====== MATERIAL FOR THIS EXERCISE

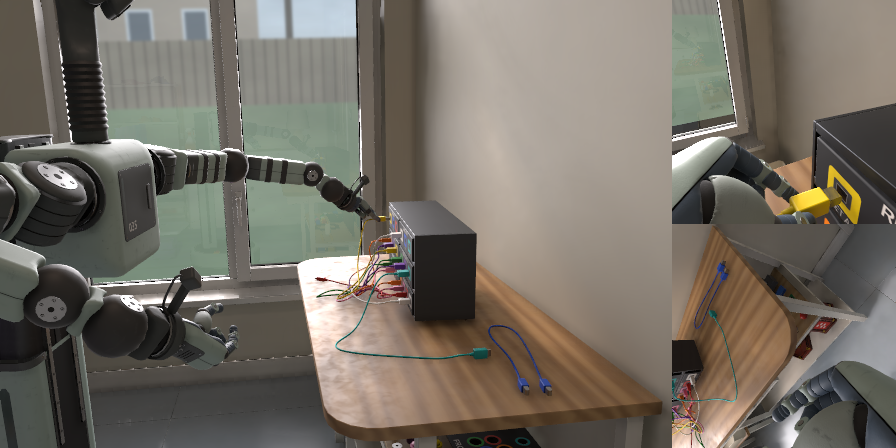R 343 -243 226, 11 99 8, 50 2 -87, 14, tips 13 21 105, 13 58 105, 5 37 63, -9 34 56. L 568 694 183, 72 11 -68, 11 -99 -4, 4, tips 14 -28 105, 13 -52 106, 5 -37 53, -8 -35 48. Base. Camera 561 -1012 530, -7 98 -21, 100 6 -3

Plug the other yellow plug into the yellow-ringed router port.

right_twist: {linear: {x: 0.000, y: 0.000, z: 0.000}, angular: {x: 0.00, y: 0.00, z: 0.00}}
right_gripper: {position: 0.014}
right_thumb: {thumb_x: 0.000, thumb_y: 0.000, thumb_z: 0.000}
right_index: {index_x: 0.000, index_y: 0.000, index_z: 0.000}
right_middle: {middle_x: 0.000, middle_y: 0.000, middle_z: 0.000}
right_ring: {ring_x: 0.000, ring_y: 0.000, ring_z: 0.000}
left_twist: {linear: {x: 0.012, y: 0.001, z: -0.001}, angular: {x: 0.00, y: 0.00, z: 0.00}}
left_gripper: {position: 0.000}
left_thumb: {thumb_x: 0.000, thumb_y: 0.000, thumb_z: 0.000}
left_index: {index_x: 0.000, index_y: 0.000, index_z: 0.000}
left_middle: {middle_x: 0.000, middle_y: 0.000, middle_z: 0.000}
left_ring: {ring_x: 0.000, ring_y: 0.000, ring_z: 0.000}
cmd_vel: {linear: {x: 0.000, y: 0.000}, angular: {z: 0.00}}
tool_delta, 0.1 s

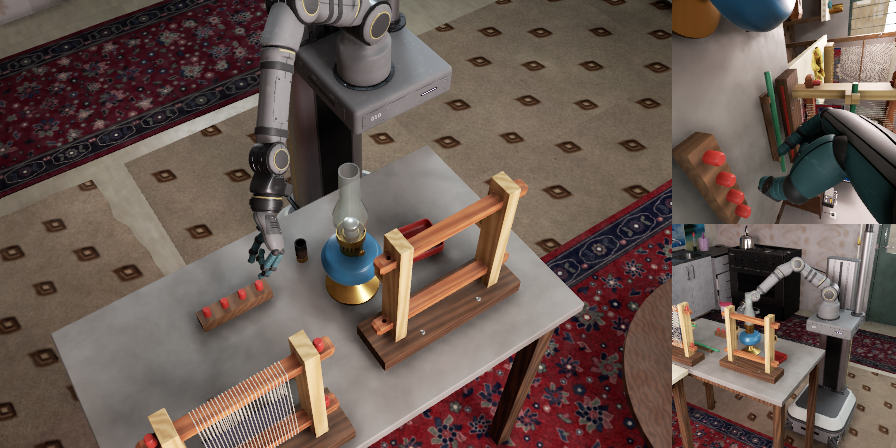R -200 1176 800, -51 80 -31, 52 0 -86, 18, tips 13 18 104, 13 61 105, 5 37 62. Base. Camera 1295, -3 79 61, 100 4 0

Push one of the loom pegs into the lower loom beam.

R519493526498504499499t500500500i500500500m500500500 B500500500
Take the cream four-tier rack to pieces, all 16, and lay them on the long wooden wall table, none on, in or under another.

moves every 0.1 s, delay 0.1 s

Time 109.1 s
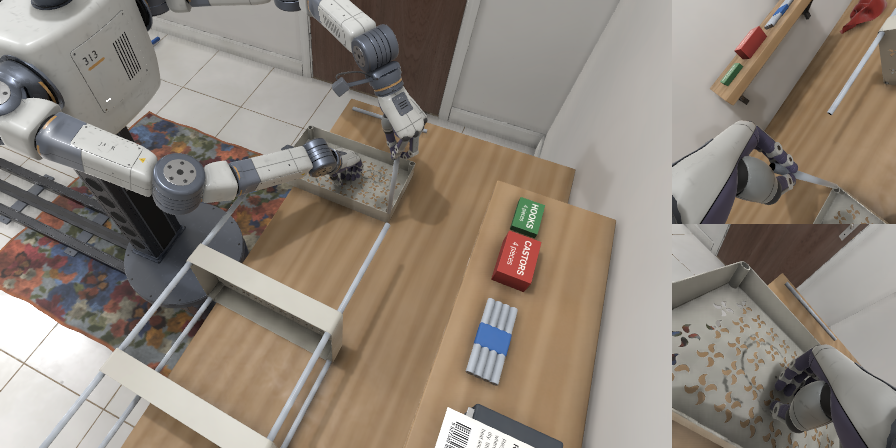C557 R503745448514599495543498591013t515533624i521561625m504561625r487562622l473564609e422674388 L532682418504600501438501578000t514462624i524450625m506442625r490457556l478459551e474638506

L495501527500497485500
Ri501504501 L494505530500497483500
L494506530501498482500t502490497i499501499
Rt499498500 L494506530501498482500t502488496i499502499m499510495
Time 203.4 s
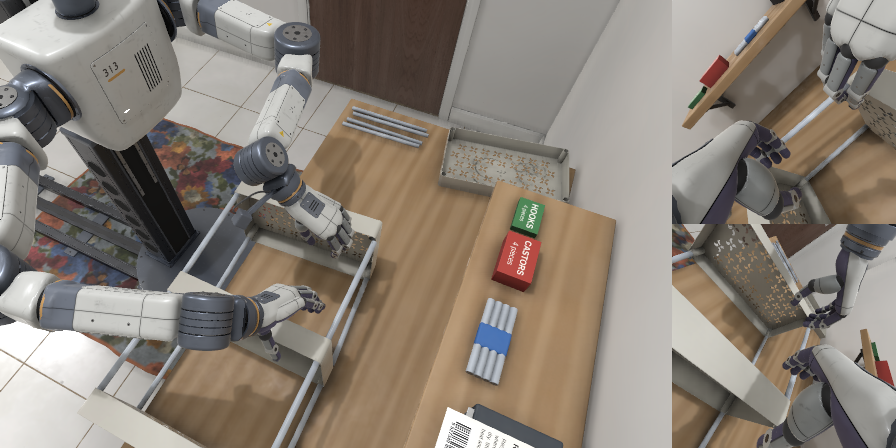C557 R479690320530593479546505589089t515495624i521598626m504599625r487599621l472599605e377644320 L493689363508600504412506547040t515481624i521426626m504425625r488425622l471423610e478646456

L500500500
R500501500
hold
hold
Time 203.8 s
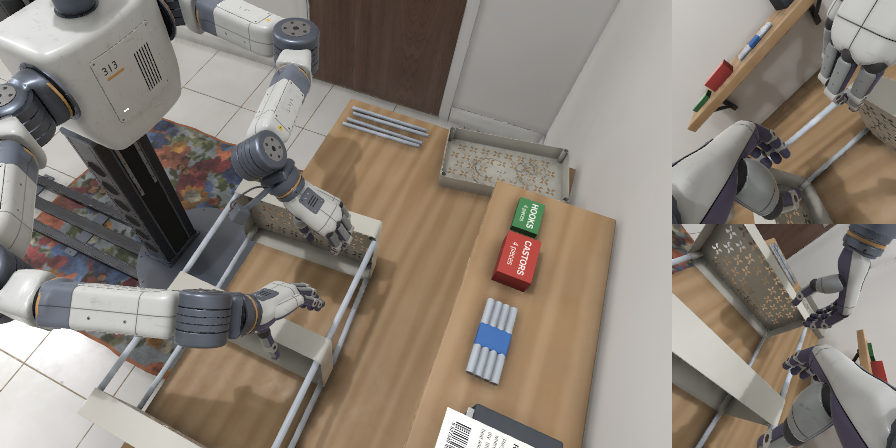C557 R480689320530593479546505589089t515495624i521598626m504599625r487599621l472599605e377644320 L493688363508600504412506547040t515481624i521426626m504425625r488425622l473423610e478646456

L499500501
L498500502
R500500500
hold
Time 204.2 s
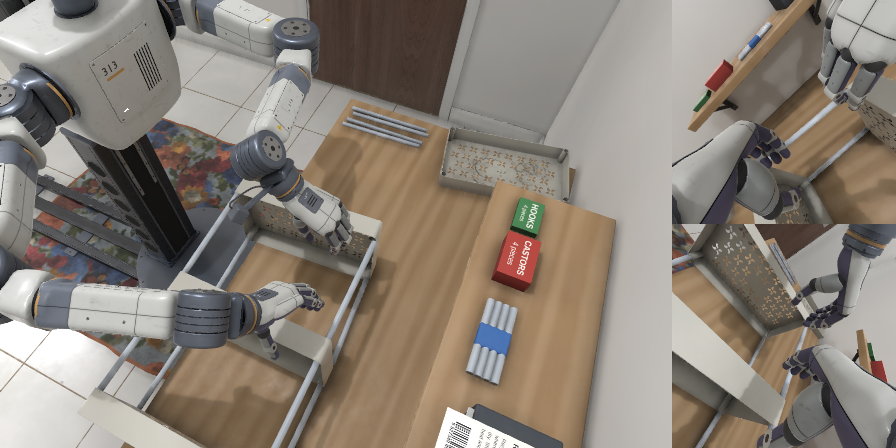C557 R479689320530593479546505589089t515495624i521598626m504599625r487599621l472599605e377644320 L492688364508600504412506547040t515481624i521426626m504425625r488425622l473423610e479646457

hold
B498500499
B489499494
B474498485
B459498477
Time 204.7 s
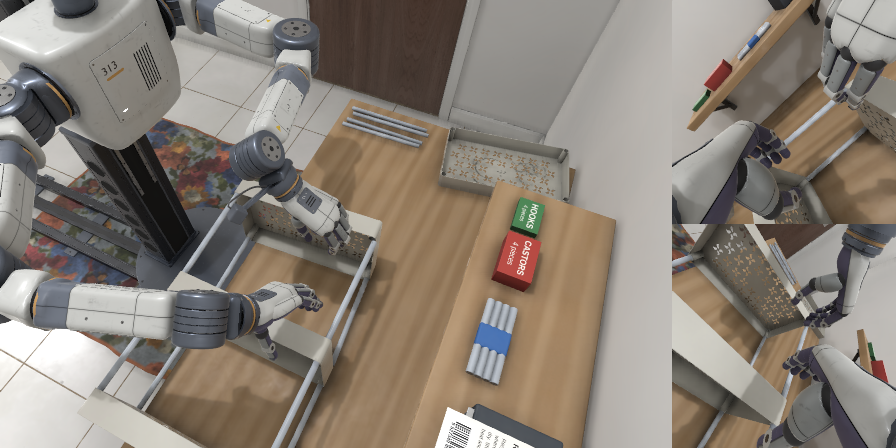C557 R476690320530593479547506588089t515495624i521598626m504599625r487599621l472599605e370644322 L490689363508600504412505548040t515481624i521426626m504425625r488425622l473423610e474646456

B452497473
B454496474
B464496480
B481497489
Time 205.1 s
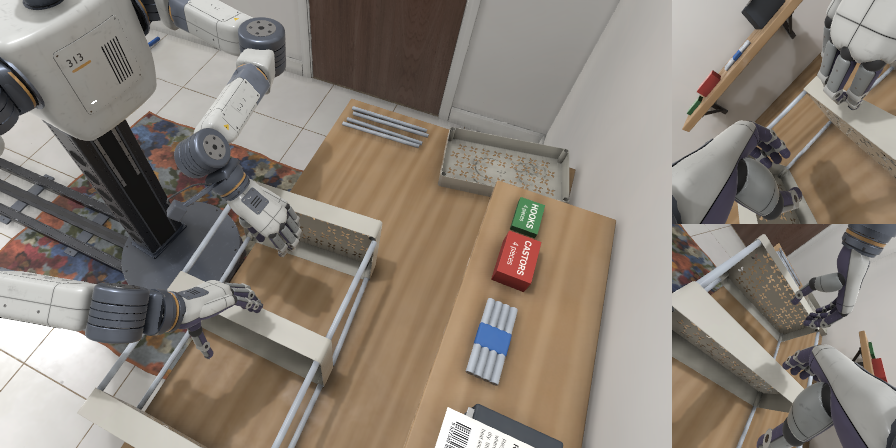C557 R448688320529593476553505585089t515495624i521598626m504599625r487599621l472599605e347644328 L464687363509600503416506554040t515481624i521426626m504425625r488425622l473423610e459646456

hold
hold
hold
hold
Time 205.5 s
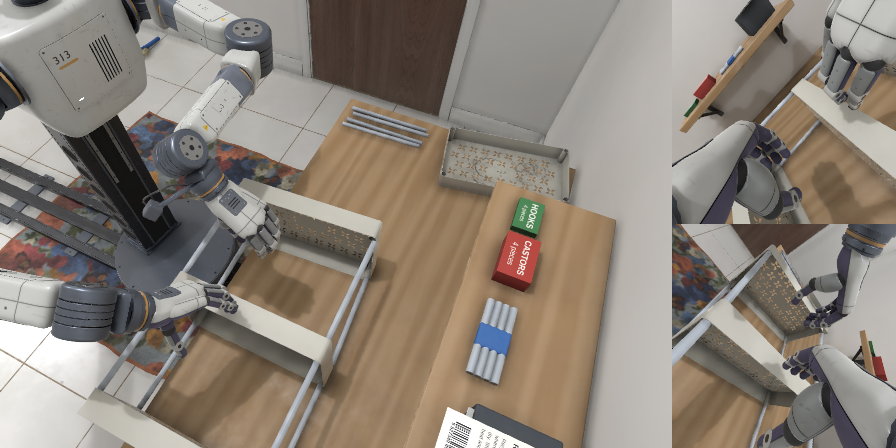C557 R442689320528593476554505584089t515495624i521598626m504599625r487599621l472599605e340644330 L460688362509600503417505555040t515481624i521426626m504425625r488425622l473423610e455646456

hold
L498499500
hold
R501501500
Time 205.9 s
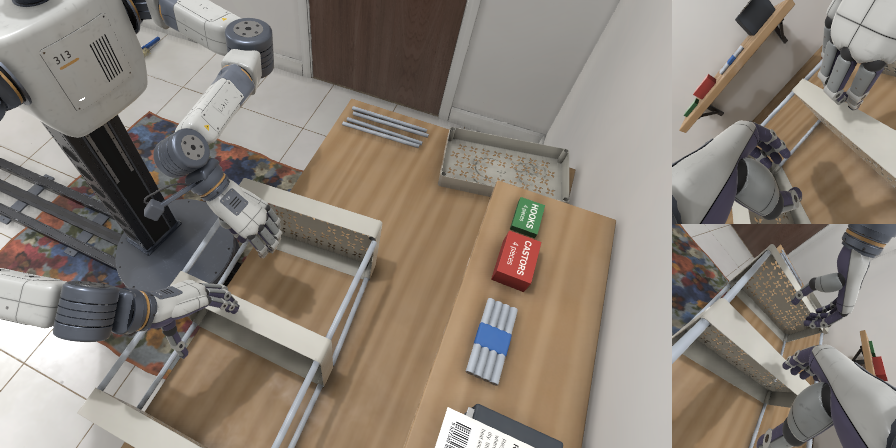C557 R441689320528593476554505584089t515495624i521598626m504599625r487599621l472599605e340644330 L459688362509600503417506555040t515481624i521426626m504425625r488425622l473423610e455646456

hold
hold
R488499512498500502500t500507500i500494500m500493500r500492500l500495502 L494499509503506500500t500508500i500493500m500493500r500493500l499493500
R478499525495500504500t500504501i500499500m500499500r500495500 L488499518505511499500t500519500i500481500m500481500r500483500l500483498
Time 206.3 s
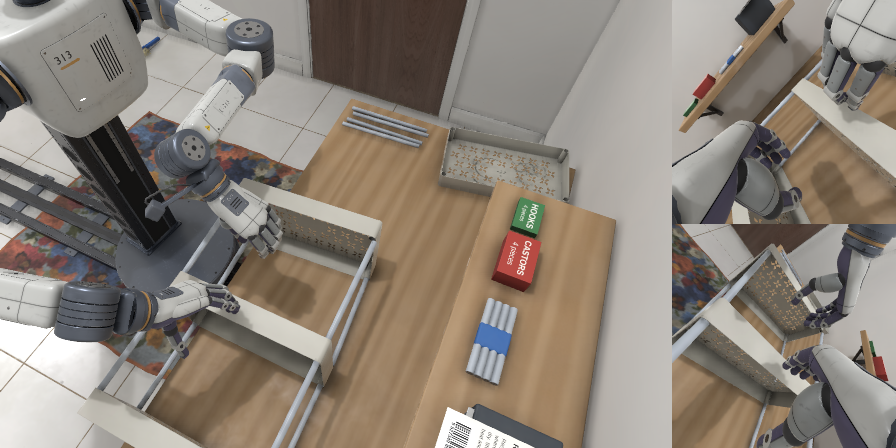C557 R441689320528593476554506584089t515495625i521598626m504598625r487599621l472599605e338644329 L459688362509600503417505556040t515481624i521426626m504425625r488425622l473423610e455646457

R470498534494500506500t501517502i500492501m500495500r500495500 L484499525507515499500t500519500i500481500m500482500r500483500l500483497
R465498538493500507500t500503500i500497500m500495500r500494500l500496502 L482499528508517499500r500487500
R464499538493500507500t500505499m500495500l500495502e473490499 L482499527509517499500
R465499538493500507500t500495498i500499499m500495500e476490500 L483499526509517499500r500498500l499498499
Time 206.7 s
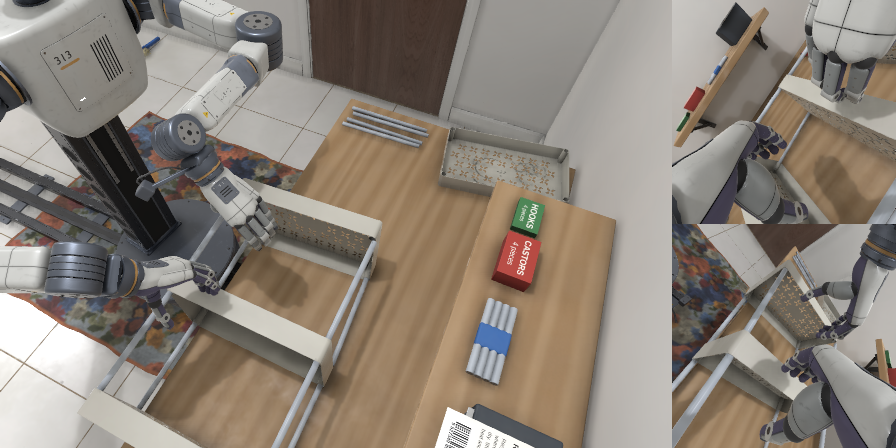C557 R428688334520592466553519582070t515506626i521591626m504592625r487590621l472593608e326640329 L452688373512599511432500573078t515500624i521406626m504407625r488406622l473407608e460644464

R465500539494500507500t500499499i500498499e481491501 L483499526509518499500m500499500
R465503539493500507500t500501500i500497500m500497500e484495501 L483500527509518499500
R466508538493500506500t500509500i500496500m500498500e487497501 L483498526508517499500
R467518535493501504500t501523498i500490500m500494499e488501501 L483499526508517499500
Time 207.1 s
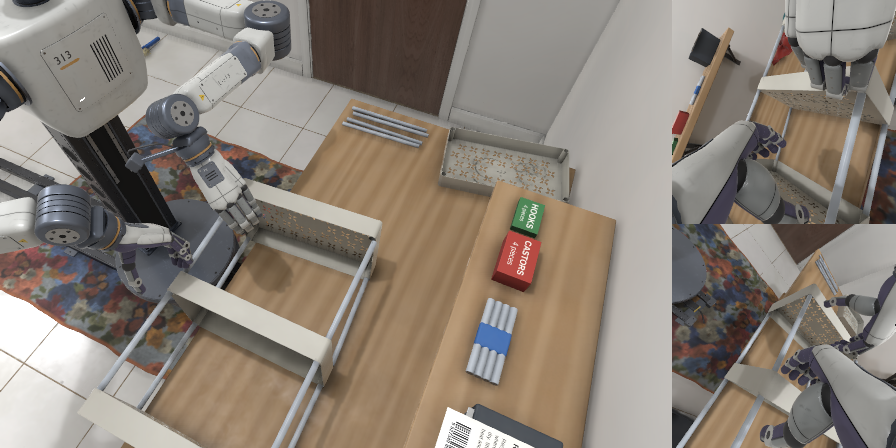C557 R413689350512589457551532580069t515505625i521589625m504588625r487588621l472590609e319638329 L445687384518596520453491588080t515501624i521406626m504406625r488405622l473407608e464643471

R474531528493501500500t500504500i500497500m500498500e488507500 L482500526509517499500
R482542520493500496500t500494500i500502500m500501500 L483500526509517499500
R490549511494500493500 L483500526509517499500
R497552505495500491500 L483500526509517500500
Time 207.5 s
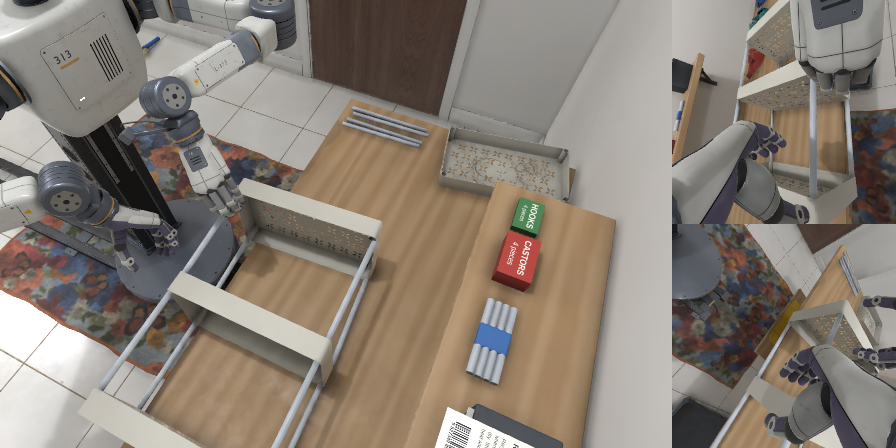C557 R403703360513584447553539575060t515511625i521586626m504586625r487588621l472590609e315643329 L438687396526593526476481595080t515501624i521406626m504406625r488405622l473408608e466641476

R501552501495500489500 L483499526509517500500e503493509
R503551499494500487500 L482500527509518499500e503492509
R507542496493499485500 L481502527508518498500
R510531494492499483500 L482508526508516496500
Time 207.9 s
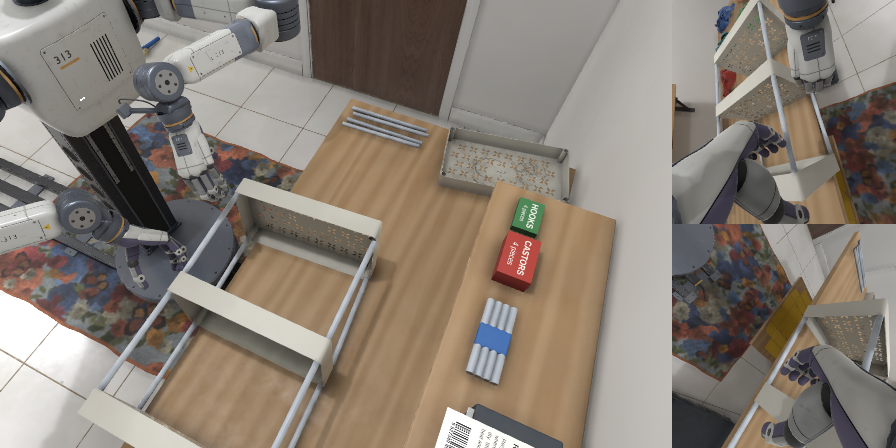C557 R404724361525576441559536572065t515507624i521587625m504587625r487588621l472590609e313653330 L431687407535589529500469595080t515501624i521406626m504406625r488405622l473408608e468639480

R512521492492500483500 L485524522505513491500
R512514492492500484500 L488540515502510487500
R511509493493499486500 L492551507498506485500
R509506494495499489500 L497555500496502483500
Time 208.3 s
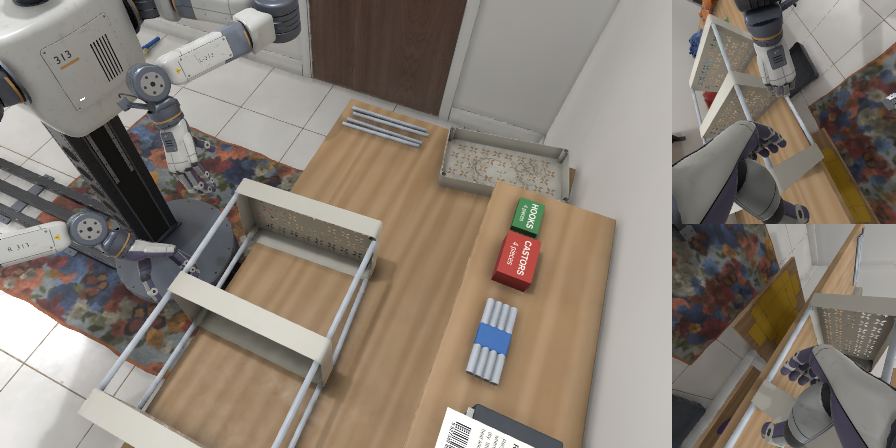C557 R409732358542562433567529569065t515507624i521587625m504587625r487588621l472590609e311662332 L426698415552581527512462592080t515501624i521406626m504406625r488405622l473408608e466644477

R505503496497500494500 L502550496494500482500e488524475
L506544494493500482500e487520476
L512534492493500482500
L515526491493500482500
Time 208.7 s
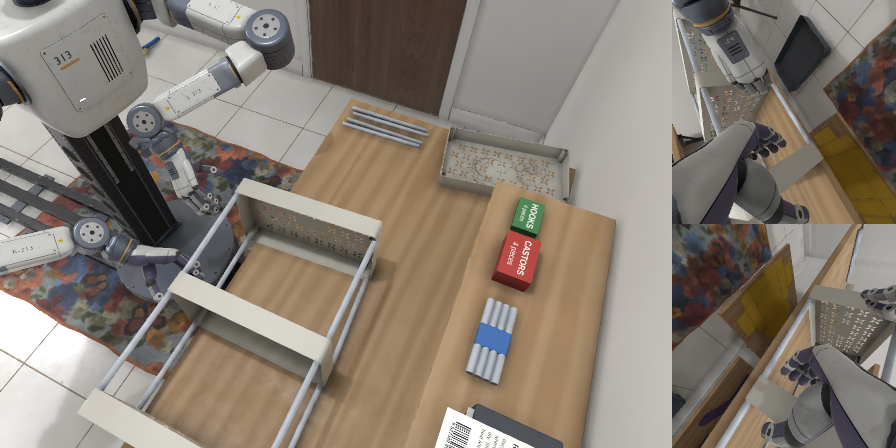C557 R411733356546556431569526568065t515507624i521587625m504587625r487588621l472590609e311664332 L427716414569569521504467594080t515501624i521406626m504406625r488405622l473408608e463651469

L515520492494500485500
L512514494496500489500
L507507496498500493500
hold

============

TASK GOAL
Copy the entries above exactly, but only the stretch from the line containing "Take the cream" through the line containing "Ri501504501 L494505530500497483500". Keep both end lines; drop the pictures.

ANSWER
Take the cream four-tier rack to pieces, all 16, and lay them on the long wooden wall table, none on, in or under another.

moves every 0.1 s, delay 0.1 s

Time 109.1 s
C557 R503745448514599495543498591013t515533624i521561625m504561625r487562622l473564609e422674388 L532682418504600501438501578000t514462624i524450625m506442625r490457556l478459551e474638506

L495501527500497485500
Ri501504501 L494505530500497483500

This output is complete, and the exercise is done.